UNITED STATES
SECURITIES AND EXCHANGE COMMISSION
Washington, DC 20549
FORM 8-K
CURRENT REPORT
Pursuant to Section 13 or 15(d) of the Securities Exchange Act of 1934
Date of Report (Date of earliest event reported) July 19, 2007
Comarco, Inc.
(Exact name of registrant as specified in its charter)
California | 000-05449 | 95-2088894 | ||
(State or other jurisdiction of incorporation) | (Commission File Number) | (IRS Employer Identification No.) |
25541 Commercentre Drive, Lake Forest, California | 92630-8870 | |
(Address of principal executive offices) | (Zip Code) |
Registrant’s telephone number, including area code (949)599-7400
(Former name or former address, if changed since last report.)
Check the appropriate box below if the Form 8-K filing is intended to simultaneously satisfy the filing obligation of the registrant under any of the following provisions:
¨ | Written communications pursuant to Rule 425 under the Securities Act (17 CFR 230.425) |
¨ | Soliciting material pursuant to Rule 14a-12 under the Exchange Act (17 CFR 240.14a-12) |
¨ | Pre-commencement communications pursuant to Rule 14d-2(b) under the Exchange Act (17 CFR 240.14d-2(b)) |
¨ | Pre-commencement communications pursuant to Rule 13e-4(c) under the Exchange Act (17 CFR 240.13e-4(c)) |
INFORMATION TO BE INCLUDED IN THE REPORT
Item 5.02 | Departure of Directors or Principal Officers; Election of Directors; Appointment of Principal Officers. |
(d) On July 17, 2007 Mr. Samuel M. Inman, III was elected as a director of the Registrant.

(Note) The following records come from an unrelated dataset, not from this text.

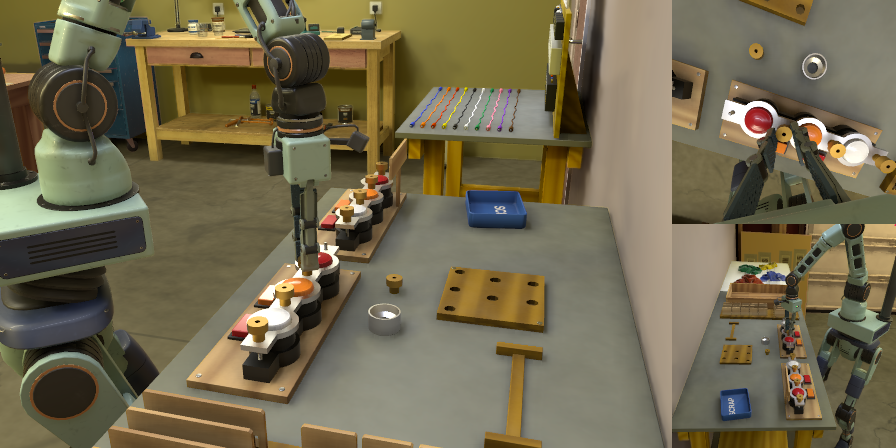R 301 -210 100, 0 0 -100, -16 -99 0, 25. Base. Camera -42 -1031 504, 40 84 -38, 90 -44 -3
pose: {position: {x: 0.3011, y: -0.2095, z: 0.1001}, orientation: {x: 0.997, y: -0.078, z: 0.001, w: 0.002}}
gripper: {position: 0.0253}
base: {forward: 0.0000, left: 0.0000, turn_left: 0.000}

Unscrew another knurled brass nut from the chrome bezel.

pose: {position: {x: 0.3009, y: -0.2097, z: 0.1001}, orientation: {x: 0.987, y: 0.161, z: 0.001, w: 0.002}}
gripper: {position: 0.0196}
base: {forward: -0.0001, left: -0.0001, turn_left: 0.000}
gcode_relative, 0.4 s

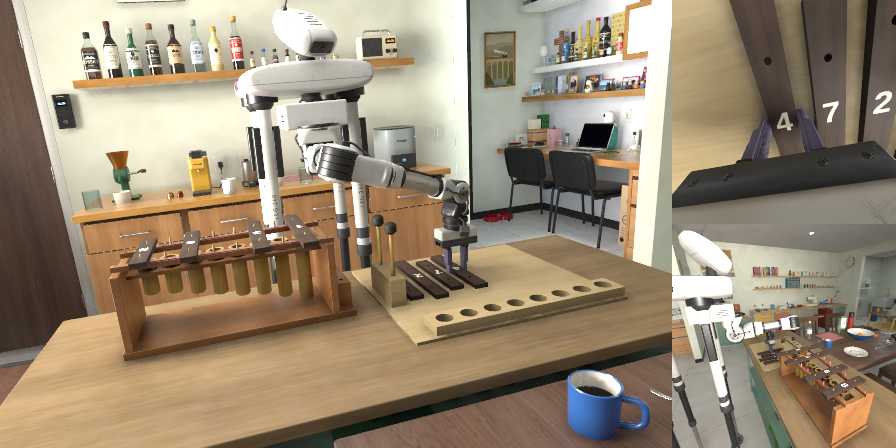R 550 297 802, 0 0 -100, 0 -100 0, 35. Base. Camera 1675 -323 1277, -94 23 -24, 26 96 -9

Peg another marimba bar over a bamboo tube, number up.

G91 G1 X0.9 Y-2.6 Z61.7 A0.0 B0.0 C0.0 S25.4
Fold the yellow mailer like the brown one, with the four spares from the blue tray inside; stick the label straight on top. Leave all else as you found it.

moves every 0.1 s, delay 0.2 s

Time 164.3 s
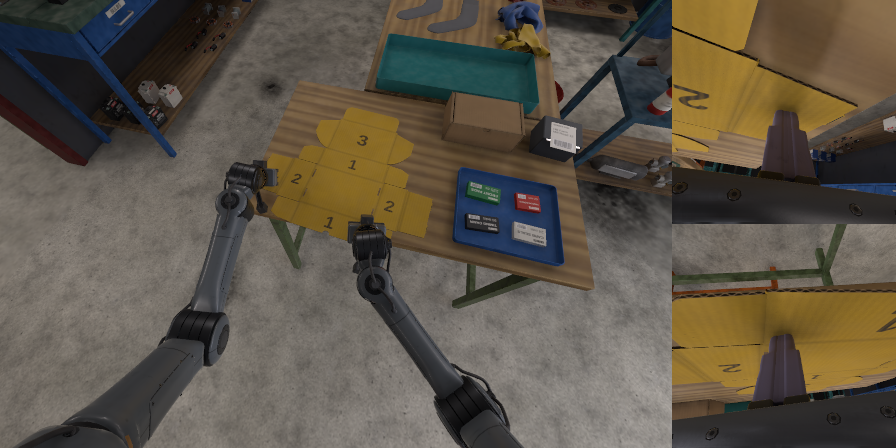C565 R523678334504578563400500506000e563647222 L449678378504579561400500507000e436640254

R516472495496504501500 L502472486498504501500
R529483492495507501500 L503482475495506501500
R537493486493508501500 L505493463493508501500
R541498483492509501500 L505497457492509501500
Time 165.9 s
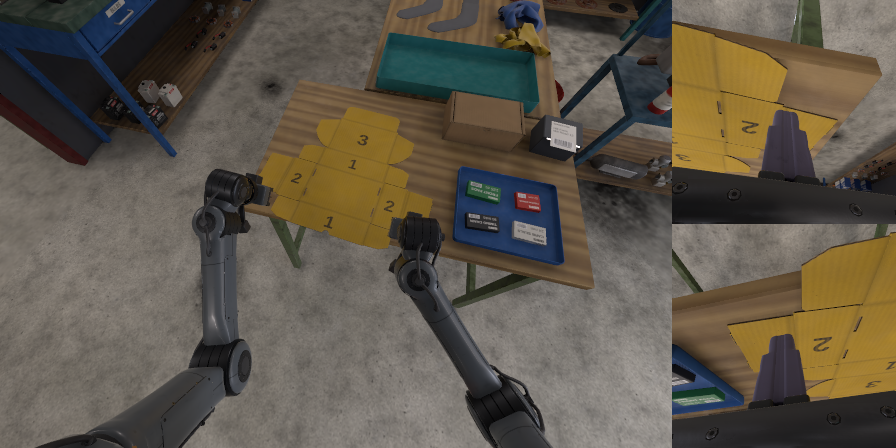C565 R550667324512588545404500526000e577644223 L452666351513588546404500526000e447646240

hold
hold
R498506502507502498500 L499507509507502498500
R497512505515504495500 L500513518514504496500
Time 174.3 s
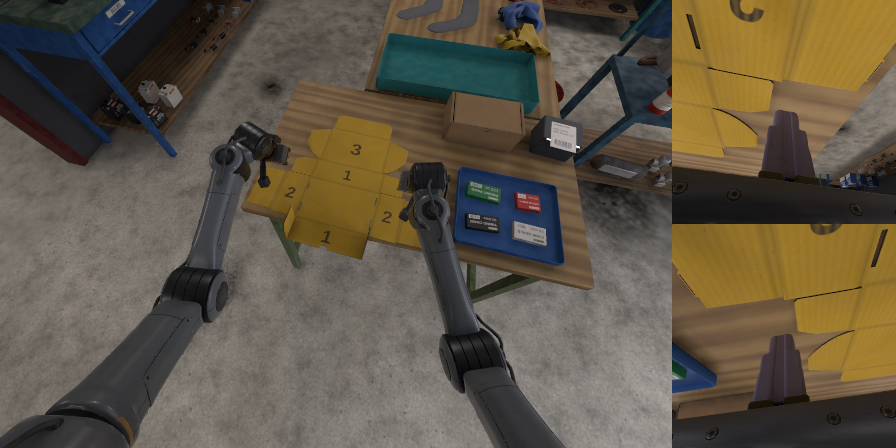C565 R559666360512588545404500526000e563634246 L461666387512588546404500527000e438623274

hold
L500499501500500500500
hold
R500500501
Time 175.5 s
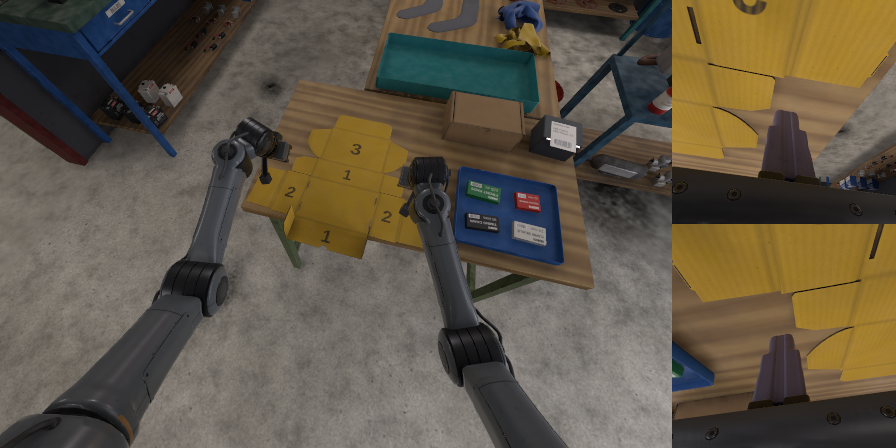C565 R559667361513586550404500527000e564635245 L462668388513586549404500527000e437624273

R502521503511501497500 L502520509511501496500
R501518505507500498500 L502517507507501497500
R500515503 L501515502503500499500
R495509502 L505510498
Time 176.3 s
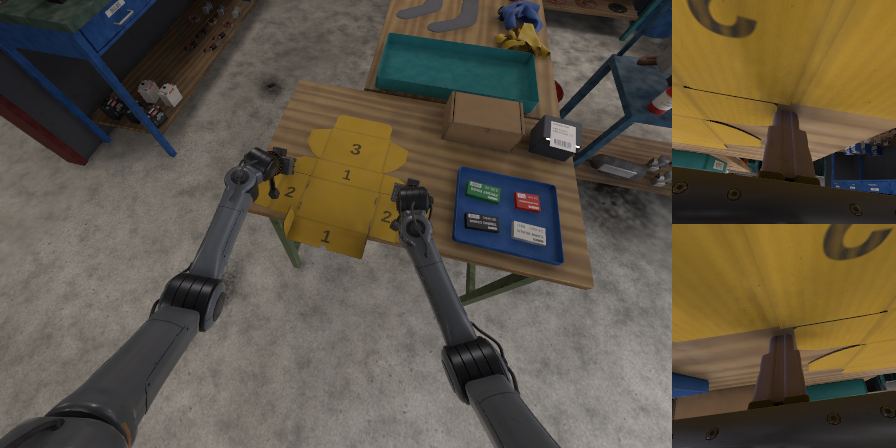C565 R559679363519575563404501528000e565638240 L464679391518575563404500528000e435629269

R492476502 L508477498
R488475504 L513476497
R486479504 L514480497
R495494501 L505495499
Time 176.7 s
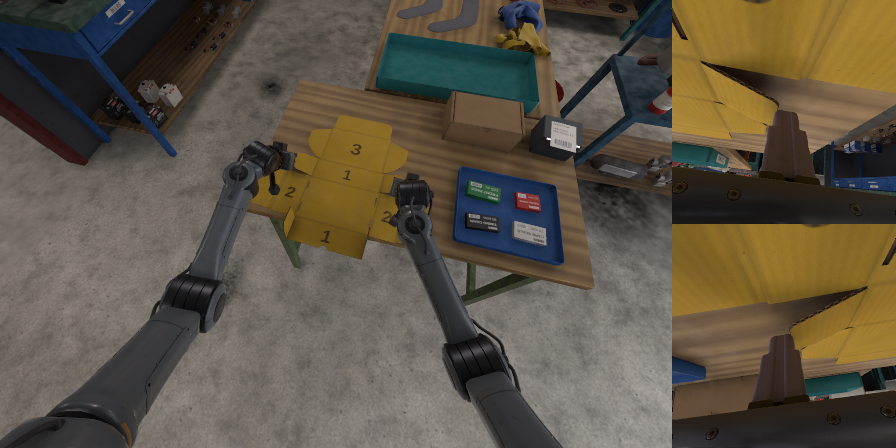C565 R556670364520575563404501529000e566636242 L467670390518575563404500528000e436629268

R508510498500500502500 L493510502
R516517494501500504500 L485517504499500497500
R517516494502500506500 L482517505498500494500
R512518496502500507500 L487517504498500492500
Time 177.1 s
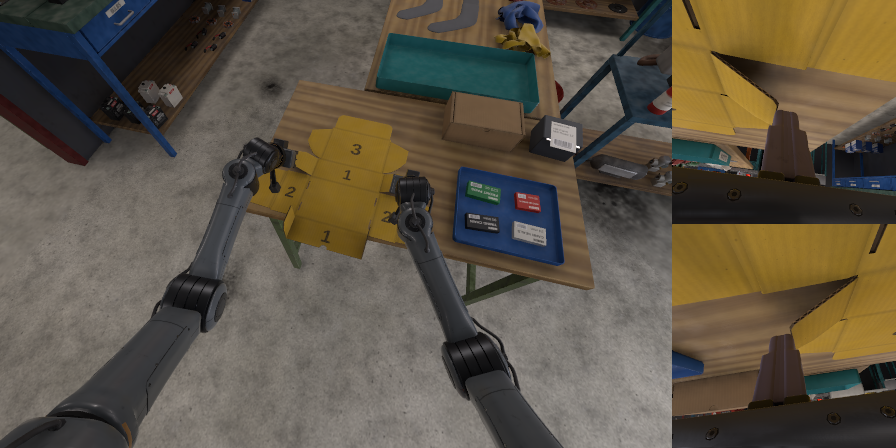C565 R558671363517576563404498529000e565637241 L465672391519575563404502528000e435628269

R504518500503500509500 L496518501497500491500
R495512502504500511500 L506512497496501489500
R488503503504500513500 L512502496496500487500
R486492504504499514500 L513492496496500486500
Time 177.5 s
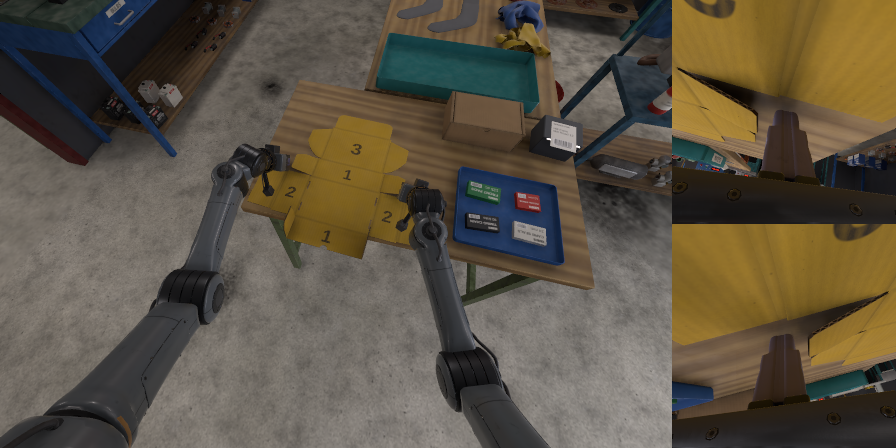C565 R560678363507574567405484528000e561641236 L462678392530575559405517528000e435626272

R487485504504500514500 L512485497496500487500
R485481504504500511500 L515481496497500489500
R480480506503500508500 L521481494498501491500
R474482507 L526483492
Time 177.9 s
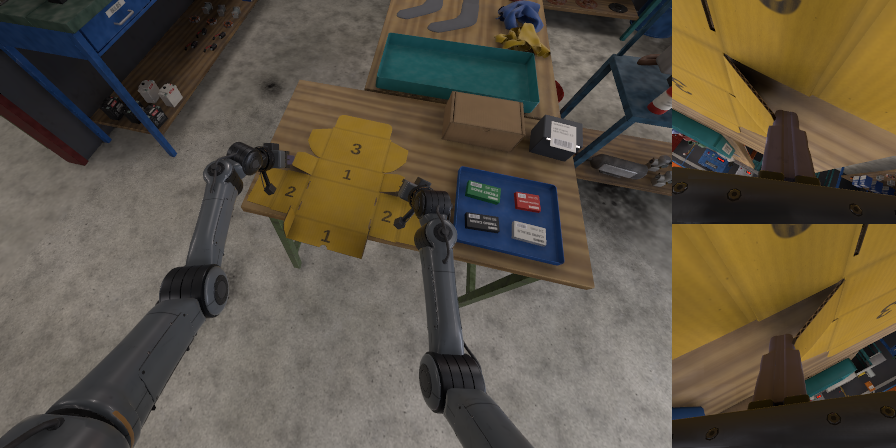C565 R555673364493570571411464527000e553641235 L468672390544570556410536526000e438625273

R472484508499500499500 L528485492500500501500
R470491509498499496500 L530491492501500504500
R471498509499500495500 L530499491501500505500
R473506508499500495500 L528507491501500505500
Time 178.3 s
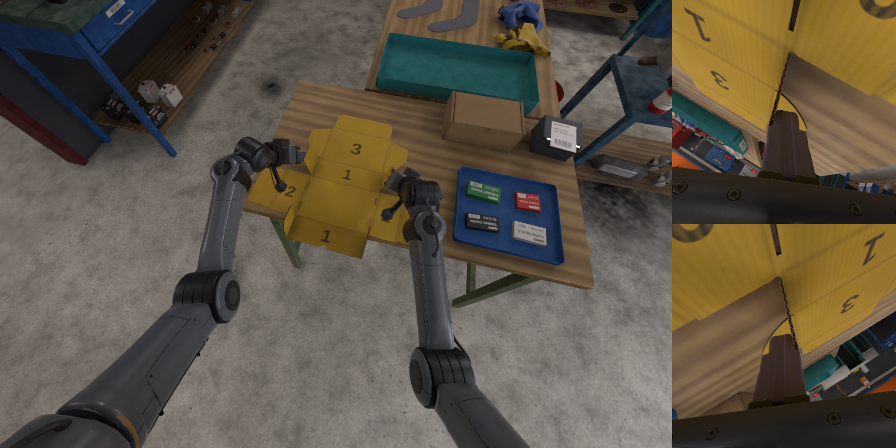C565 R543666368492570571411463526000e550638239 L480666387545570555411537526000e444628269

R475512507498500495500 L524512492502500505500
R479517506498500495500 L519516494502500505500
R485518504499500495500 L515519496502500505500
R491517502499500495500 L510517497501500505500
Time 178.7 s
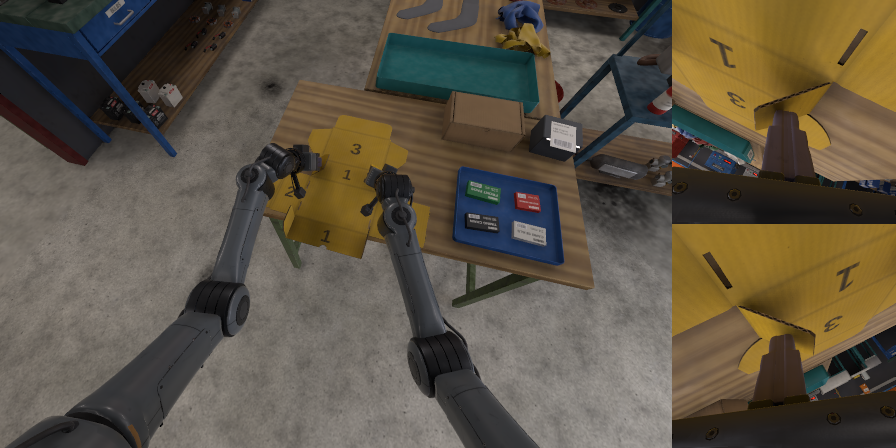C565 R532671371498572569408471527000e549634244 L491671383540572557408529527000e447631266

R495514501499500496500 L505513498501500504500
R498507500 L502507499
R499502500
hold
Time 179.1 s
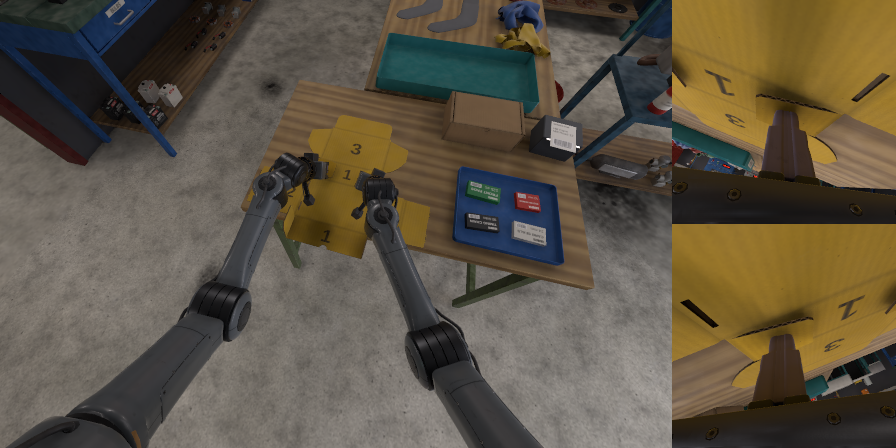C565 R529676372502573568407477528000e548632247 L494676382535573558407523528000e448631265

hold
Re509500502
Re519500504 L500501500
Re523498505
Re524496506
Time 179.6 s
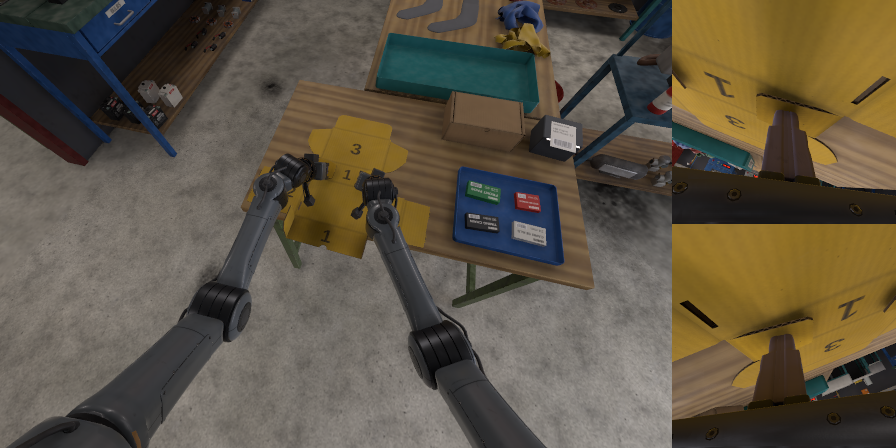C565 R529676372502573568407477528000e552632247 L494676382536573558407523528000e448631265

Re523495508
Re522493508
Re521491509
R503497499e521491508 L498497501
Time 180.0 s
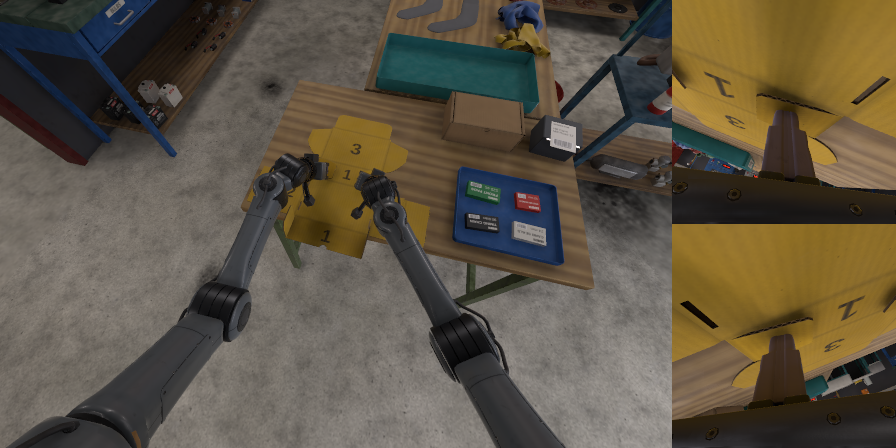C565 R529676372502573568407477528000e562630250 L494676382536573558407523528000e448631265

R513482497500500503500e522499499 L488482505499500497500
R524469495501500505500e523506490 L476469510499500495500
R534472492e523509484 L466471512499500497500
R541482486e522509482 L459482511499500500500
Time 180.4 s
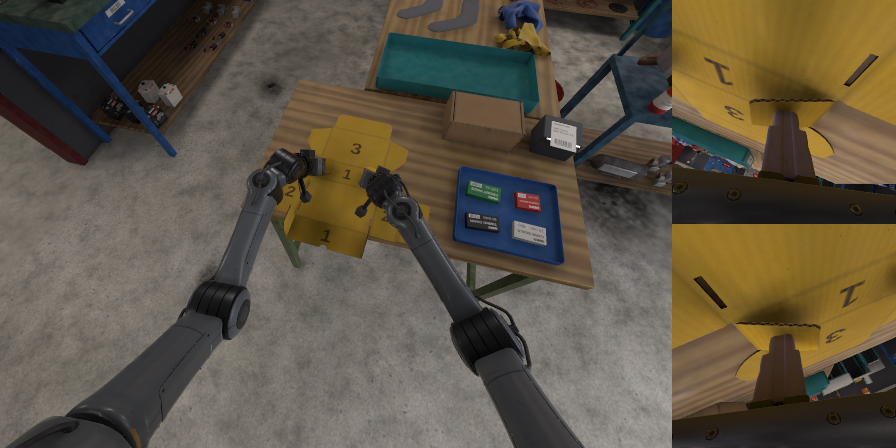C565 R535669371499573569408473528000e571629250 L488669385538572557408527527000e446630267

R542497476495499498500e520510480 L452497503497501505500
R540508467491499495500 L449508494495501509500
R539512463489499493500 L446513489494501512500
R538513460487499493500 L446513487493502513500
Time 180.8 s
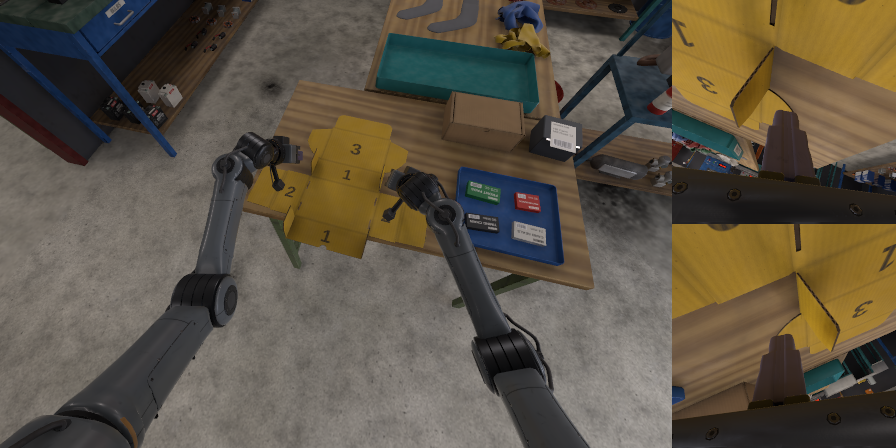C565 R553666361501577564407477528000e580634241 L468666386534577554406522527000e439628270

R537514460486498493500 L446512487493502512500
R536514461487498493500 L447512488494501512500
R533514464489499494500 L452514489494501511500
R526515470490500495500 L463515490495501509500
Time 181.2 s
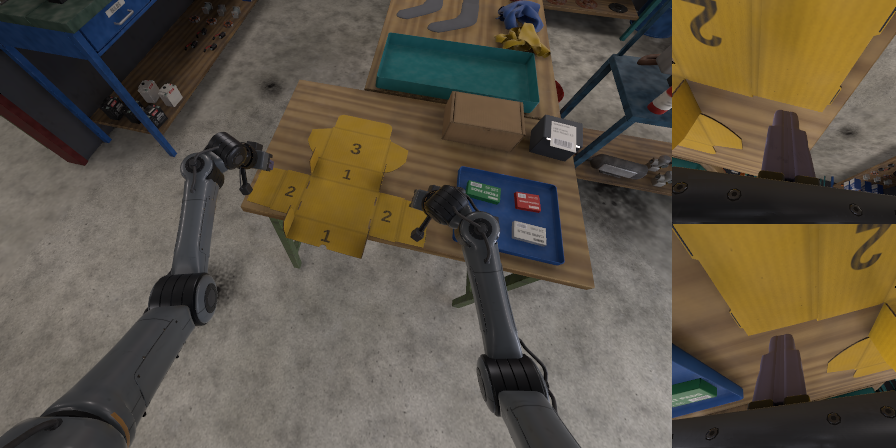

Mr. Inman was also appointed to the Audit and Finance, Compensation, and Nominating and Corporate Governance Committees of the Board of Directors.
In accordance with the Registrant’s customary practice, upon his election, Mr. Inman received a grant of 15,000 non-qualified stock options under the Registrant’s 2005 Equity Incentive Plan. The options have term of 10 years and were priced at the last sale price of the Registrant’s common stock on the date of grant. Mr. Inman will also receive the Registrant’s standard non-employee director compensation of $4,000 per month.
Item 5.03 | Amendments to Articles of Incorporation or Bylaws; Change in Fiscal Year |
(a) On July 17, 2007, in connection with the election of Mr. Inman to the Board of Directors, the board of directors amended Section 1 of Article IV of the Registrant’s Bylaws to fix the number of authorized directors at six.
A copy of the amended By-Laws is attached hereto as Exhibit 3.2 and incorporated herein by this reference.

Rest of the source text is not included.